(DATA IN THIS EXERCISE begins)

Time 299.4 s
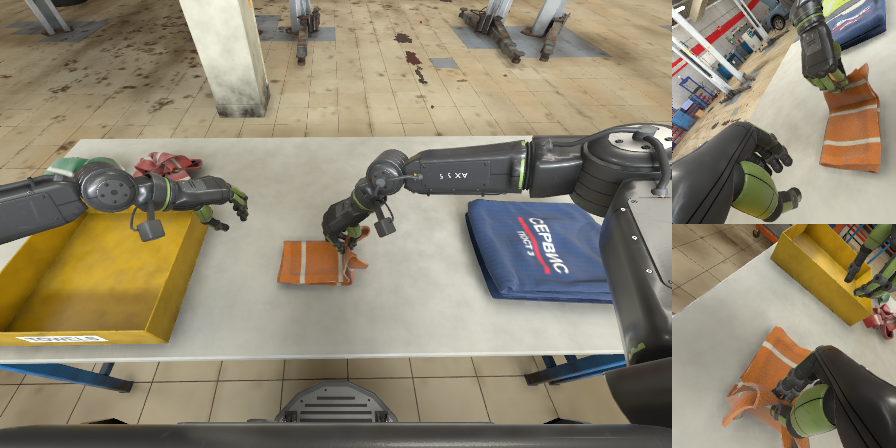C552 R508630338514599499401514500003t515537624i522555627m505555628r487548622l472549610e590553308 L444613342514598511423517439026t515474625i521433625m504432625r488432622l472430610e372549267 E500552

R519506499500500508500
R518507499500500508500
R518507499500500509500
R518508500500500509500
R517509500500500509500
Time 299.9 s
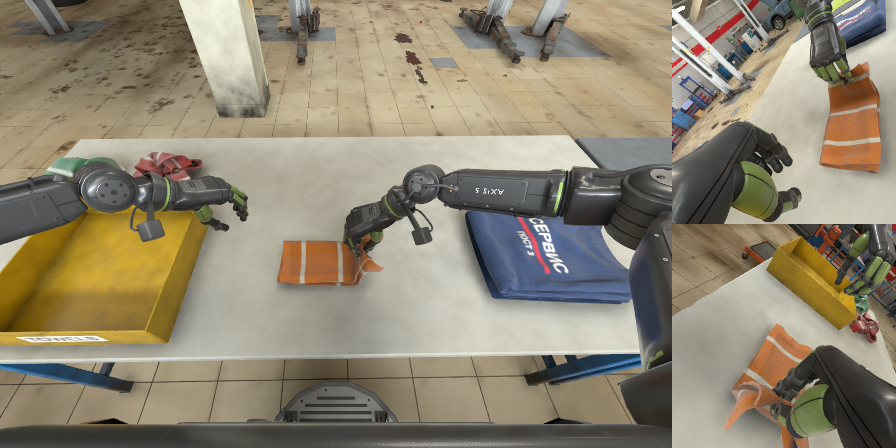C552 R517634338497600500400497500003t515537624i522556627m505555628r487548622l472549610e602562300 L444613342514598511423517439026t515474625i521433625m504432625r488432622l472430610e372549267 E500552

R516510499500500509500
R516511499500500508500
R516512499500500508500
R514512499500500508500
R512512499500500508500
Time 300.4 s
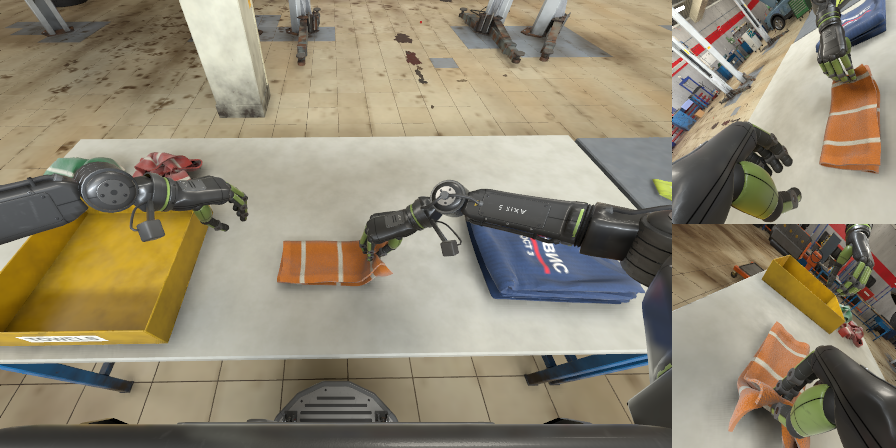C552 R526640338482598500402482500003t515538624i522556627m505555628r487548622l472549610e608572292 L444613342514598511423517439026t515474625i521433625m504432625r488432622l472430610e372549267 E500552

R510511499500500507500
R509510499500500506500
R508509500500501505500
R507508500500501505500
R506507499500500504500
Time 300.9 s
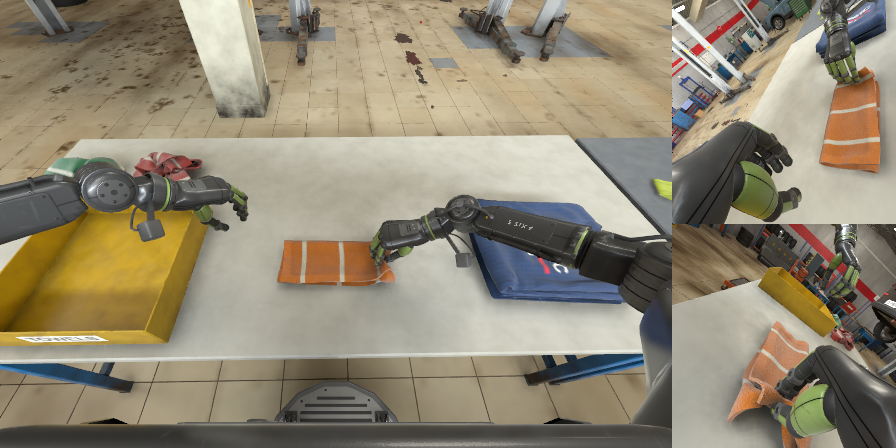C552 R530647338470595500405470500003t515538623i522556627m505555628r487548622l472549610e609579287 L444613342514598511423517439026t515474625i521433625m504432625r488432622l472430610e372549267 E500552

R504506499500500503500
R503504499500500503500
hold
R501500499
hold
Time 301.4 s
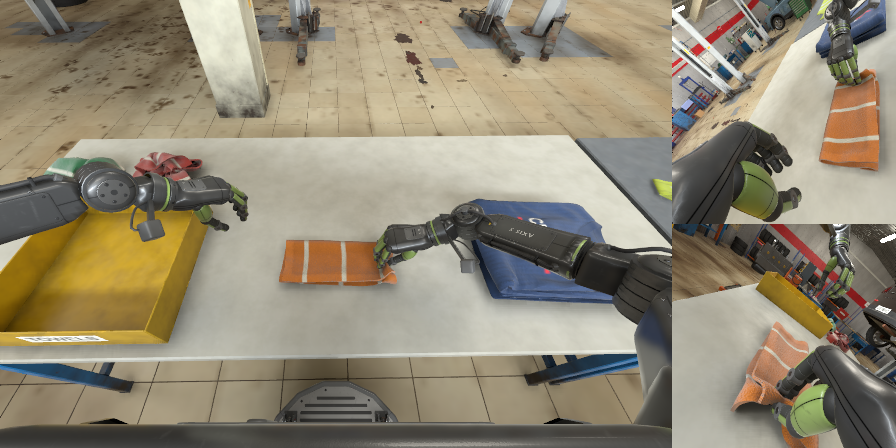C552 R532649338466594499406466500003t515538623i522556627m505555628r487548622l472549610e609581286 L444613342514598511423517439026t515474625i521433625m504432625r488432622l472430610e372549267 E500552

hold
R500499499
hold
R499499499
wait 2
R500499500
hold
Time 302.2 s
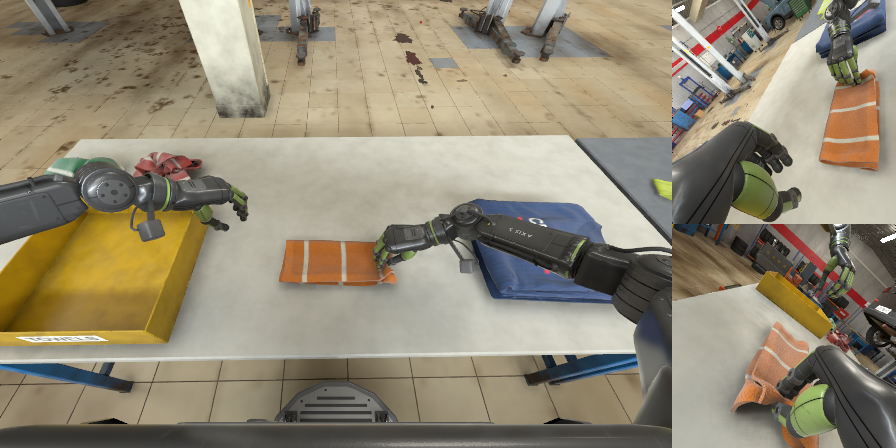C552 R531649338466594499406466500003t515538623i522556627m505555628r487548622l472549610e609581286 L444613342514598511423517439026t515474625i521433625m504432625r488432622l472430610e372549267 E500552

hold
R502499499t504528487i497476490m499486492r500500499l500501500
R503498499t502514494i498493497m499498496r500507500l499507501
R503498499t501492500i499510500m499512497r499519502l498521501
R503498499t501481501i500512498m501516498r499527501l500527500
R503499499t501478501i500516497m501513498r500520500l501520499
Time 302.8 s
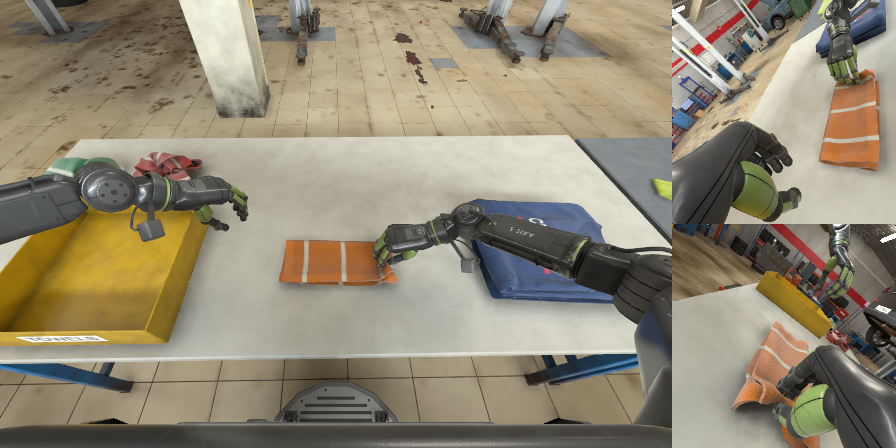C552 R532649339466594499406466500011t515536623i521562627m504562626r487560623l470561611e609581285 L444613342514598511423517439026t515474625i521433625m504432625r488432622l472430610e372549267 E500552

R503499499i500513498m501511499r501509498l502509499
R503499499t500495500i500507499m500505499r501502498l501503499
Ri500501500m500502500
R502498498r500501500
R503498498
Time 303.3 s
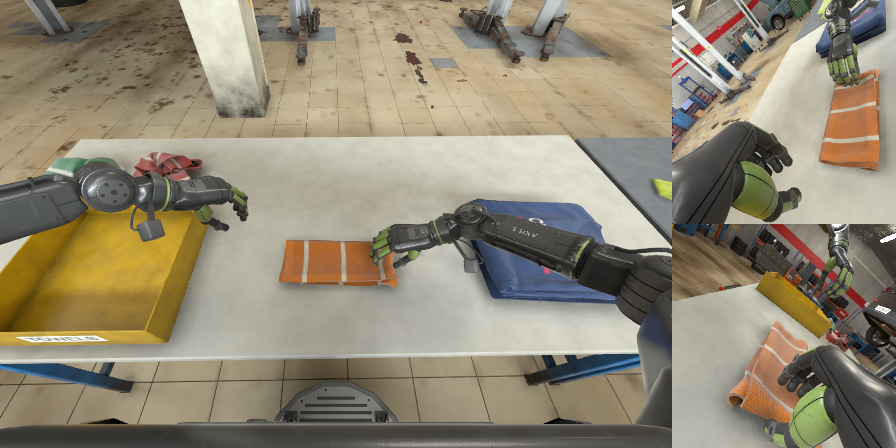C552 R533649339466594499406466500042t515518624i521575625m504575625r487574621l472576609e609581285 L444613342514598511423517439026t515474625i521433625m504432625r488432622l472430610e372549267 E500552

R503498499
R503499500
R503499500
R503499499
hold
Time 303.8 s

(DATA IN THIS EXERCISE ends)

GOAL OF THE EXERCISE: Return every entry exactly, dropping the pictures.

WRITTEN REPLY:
Time 299.4 s
C552 R508630338514599499401514500003t515537624i522555627m505555628r487548622l472549610e590553308 L444613342514598511423517439026t515474625i521433625m504432625r488432622l472430610e372549267 E500552

R519506499500500508500
R518507499500500508500
R518507499500500509500
R518508500500500509500
R517509500500500509500
Time 299.9 s
C552 R517634338497600500400497500003t515537624i522556627m505555628r487548622l472549610e602562300 L444613342514598511423517439026t515474625i521433625m504432625r488432622l472430610e372549267 E500552

R516510499500500509500
R516511499500500508500
R516512499500500508500
R514512499500500508500
R512512499500500508500
Time 300.4 s
C552 R526640338482598500402482500003t515538624i522556627m505555628r487548622l472549610e608572292 L444613342514598511423517439026t515474625i521433625m504432625r488432622l472430610e372549267 E500552

R510511499500500507500
R509510499500500506500
R508509500500501505500
R507508500500501505500
R506507499500500504500
Time 300.9 s
C552 R530647338470595500405470500003t515538623i522556627m505555628r487548622l472549610e609579287 L444613342514598511423517439026t515474625i521433625m504432625r488432622l472430610e372549267 E500552

R504506499500500503500
R503504499500500503500
hold
R501500499
hold
Time 301.4 s
C552 R532649338466594499406466500003t515538623i522556627m505555628r487548622l472549610e609581286 L444613342514598511423517439026t515474625i521433625m504432625r488432622l472430610e372549267 E500552

hold
R500499499
hold
R499499499
wait 2
R500499500
hold
Time 302.2 s
C552 R531649338466594499406466500003t515538623i522556627m505555628r487548622l472549610e609581286 L444613342514598511423517439026t515474625i521433625m504432625r488432622l472430610e372549267 E500552

hold
R502499499t504528487i497476490m499486492r500500499l500501500
R503498499t502514494i498493497m499498496r500507500l499507501
R503498499t501492500i499510500m499512497r499519502l498521501
R503498499t501481501i500512498m501516498r499527501l500527500
R503499499t501478501i500516497m501513498r500520500l501520499
Time 302.8 s
C552 R532649339466594499406466500011t515536623i521562627m504562626r487560623l470561611e609581285 L444613342514598511423517439026t515474625i521433625m504432625r488432622l472430610e372549267 E500552

R503499499i500513498m501511499r501509498l502509499
R503499499t500495500i500507499m500505499r501502498l501503499
Ri500501500m500502500
R502498498r500501500
R503498498
Time 303.3 s
C552 R533649339466594499406466500042t515518624i521575625m504575625r487574621l472576609e609581285 L444613342514598511423517439026t515474625i521433625m504432625r488432622l472430610e372549267 E500552

R503498499
R503499500
R503499500
R503499499
hold
Time 303.8 s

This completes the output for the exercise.